The enmity between the two sides who collide again this weekend never seems to subside. Even last week, Jurgen Klopp tried to place Gary Neville's annihilation of the European Super League breakaway clubs within the narrative of Manchester United's dislike of Liverpool.
But when it comes to existential matters — preservation of these two great clubs — the relationship has always been far more complicated than that. It would perhaps be an exaggeration to describe what has existed between them at certain critical moments as 'sympathy' but there is certainly empathy and mutual understanding.
It's why some United fan groups made exploratory calls to Liverpool when the Super League plans became known last week, asking whether they might join protests at Old Trafford this weekend.
Manchester United fans are still furious with the Glazer family over their ownershipInsurance Loans Mortgage Attorney Credit Lawyer
Liverpool supporters have also vented their anger at Fenway Sports Group in recent weeks
The idea of a co-ordinated protest was dropped when the ESL plans were ditched but some Liverpool fans may still make the 30-mile trip east up the M62 on Sunday.
This spirit of co-operation between the two is nothing new.
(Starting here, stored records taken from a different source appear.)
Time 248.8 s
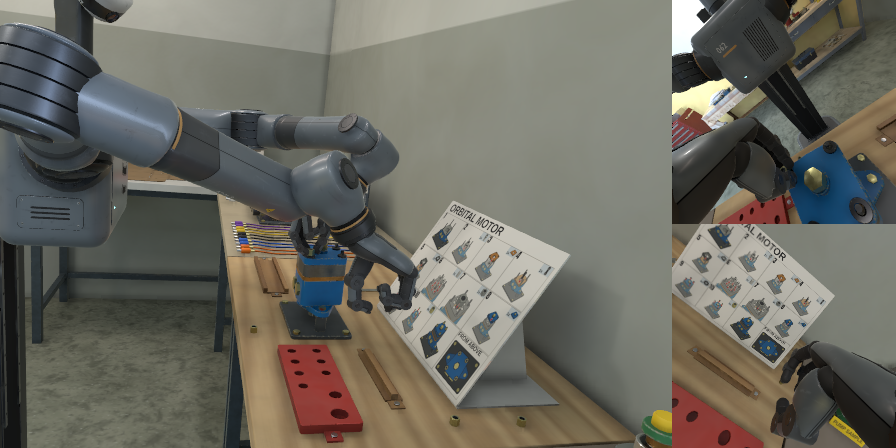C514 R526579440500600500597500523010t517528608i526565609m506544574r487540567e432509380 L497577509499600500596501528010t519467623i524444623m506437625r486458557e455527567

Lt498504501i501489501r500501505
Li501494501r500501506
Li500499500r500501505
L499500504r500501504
United fans have never forgotten 2005. Their club had just been bought by the Glazers when they faced Arsenal in the FA Cup final and their opponents' fans mocked them mercilessly.
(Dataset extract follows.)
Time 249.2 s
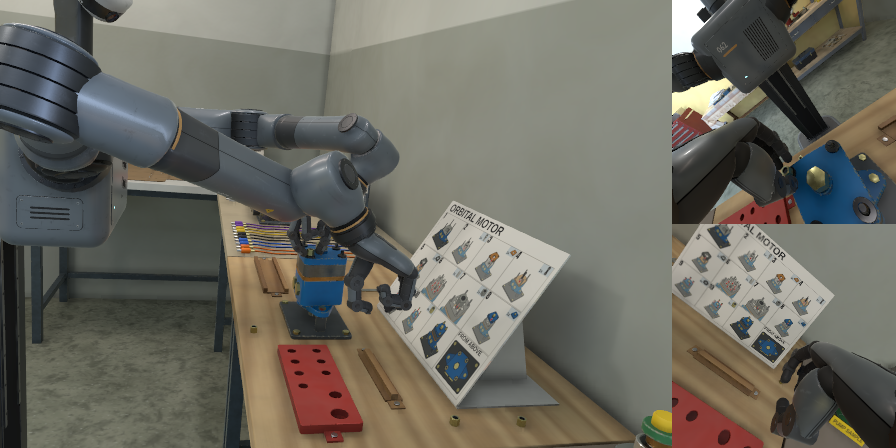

'Sold To The USA,' was the Arsenal reworking of Bruce Springsteen's hit that day. It did not go unnoticed among those of a United disposition that Liverpool fans in no way contributed to the ridicule.
United were the first of the rivals to go under American ownership through the Glazers in 2005
It was soon after that Tom Hicks and George Gillett bought Liverpool, in another highly leveraged American buy-out which ultimately put the club in grave jeopardy.
'There was no point laughing at them because we knew it could happen to us. What United went through, we went through, only on a different scale,' says Jay McKenna, former leader of the highly-respected Spirit of Shankly (SoS) supporters' union which drove the campaign to oust Hicks and Gillett. 'Arsenal fans now know that, too.'
The outcome of the Hicks and Gillett effort contrasted with United's Green and Gold 2010 campaign, which fizzled out as the team remained serial winners under Sir Alex Ferguson. But it could have been a different story if Liverpool's 2005 Champions League triumph had led to further glories.Insurance Loans Mortgage Attorney Credit Lawyer
Not long after Liverpool came under control of U.S businessmen George Gillett and Tom Hicks
It also helped that manager Rafael Benitez publicly challenged the Americans in a way Sir Alex Ferguson never did the Glazers at Old Trafford. There was respect from the United fans for what Liverpool supporters accomplished back then.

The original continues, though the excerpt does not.